FED TO FIGHT US TREASURY YIELD CURVE INVERSION-INDUCED RECESSION FEARS
At the same time, thawing US-China trade tensions could sway FOMC members to favor a firmer stance than what is currently priced in by markets. While Powell has stated that the Fed remains independent from US politics – including refraining from getting involved in the Trump administration’s trade policy agenda – the Federal Reserve will likely “act as appropriate to sustain the expansion” as noted in the central bank’s last monetary policy statement. That said, aggressive front-loading of expected Fed rate cuts has helped drag the US Treasury yield curve inversion – a closely watched recession indicator – back to a positive spread.
Consequently, the scenario where the Fed follows in the ECB’s footsteps and delivers a 25-basis point interest rate cut at its next meeting is expected to be the most probable outcome. If a modest 0.25% interest rate cut is accompanied by firm guidance and an upbeat economic outlook, it will likely bode well for bullish US Dollar prospects. However, it is possible that calls for further monetary policy accommodation will be met with increased resistance.
FED MONETARY POLICY UNCERTAINTY PROPELLING US DOLLAR IMPLIED VOLATILITY
Voting FOMC members Esther George and Eric Rosengren already dissented the central bank’s last decision to lower the target federal funds rate to its current 2.00-2.25% range. The second most likely scenario for the next Fed meeting could see the Fed refusing to capitulate to the market’s arguably lofty rate cut bets, which has the most potential to bolster US Dollar prices.
The third yet least expected outcome out of next week’s Fed meeting is an accelerated dovish tilt alongside more aggressive policy accommodation, which stands to be bearish for the greenback. Alas, with such heightened uncertainty surrounding Fed monetary policy and what the central bank’s next action will be, the rise in implied volatility readings for the US Dollar is to be expected.
US DOLLAR IMPLIED VOLATILITY & TRADING RANGES (1-WEEK)

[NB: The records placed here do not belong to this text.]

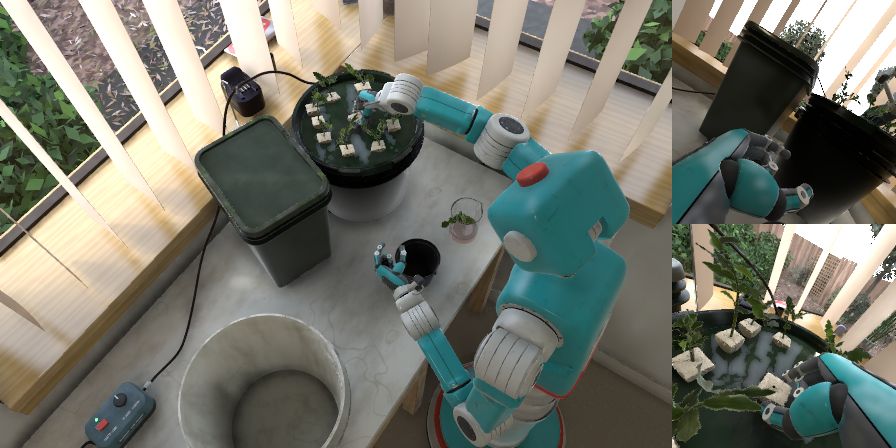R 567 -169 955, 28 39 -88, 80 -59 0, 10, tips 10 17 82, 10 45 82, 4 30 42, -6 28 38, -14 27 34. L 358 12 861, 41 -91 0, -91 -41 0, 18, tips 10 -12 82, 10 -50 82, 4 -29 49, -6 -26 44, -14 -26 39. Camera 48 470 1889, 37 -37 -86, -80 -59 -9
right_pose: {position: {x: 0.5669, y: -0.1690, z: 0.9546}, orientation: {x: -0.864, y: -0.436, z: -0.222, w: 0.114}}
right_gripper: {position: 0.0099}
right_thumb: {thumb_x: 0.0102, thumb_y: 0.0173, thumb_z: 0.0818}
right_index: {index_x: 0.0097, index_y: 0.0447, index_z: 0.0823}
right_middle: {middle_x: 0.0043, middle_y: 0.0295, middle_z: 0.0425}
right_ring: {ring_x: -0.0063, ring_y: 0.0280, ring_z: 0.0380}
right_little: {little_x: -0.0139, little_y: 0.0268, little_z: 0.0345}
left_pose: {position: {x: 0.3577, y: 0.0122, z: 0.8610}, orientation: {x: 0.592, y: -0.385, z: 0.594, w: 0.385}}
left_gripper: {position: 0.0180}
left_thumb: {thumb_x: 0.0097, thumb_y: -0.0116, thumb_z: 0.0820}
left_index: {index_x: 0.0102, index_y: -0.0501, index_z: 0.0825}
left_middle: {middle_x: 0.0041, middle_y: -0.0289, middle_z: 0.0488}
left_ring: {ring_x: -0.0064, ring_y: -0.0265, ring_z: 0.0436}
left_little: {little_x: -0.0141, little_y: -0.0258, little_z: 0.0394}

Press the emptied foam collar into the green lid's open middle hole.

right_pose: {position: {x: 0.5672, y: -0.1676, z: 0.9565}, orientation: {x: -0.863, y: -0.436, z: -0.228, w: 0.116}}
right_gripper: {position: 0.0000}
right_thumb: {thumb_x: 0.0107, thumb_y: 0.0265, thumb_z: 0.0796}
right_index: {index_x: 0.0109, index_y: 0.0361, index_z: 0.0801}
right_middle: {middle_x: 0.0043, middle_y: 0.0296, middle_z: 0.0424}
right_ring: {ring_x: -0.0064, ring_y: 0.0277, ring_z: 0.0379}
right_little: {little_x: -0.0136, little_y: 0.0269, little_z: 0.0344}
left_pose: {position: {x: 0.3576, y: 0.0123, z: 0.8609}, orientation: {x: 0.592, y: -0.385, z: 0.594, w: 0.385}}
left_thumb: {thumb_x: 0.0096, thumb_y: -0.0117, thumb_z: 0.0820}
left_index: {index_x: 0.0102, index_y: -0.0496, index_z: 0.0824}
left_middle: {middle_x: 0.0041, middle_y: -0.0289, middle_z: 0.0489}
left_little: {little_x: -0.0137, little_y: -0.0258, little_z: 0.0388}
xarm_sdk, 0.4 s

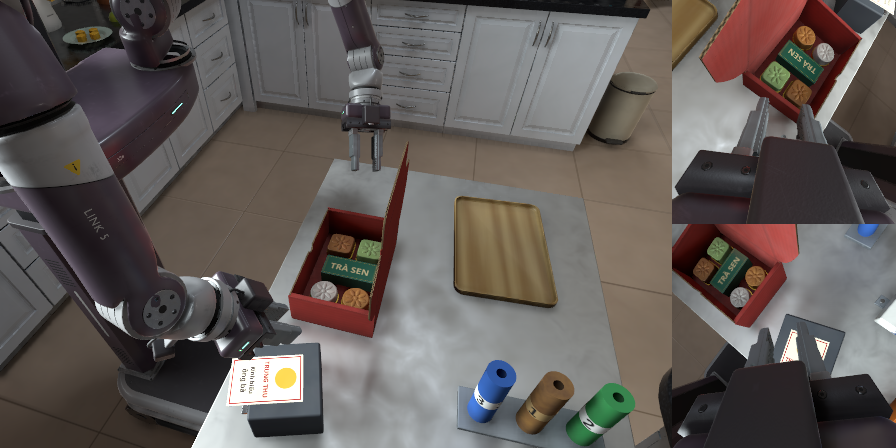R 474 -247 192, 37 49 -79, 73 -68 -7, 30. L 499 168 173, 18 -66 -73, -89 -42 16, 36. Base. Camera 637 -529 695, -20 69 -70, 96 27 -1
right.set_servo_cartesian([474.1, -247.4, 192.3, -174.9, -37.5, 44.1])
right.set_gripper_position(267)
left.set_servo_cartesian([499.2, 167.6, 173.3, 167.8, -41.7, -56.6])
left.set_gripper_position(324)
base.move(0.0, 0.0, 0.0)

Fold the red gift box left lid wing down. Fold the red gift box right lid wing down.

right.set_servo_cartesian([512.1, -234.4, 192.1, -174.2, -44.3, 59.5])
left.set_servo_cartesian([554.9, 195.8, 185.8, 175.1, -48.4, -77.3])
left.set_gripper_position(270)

In fact, 1-week implied volatility on the DXY US Dollar Index just notched its highest reading since March 28. Less broadly, two of the most notable changes in 1-week US Dollar implied volatility readings draws attention to the Australian Dollar and Swiss Franc. The recent AUDUSD rally may fizzle out and send spot prices reversing back lower as implied volatility spikes – particularly if the Fed takes a relatively firm stance. At the same time, a dovish leaning stands to thwart the USDCHF rally grinding into resistance.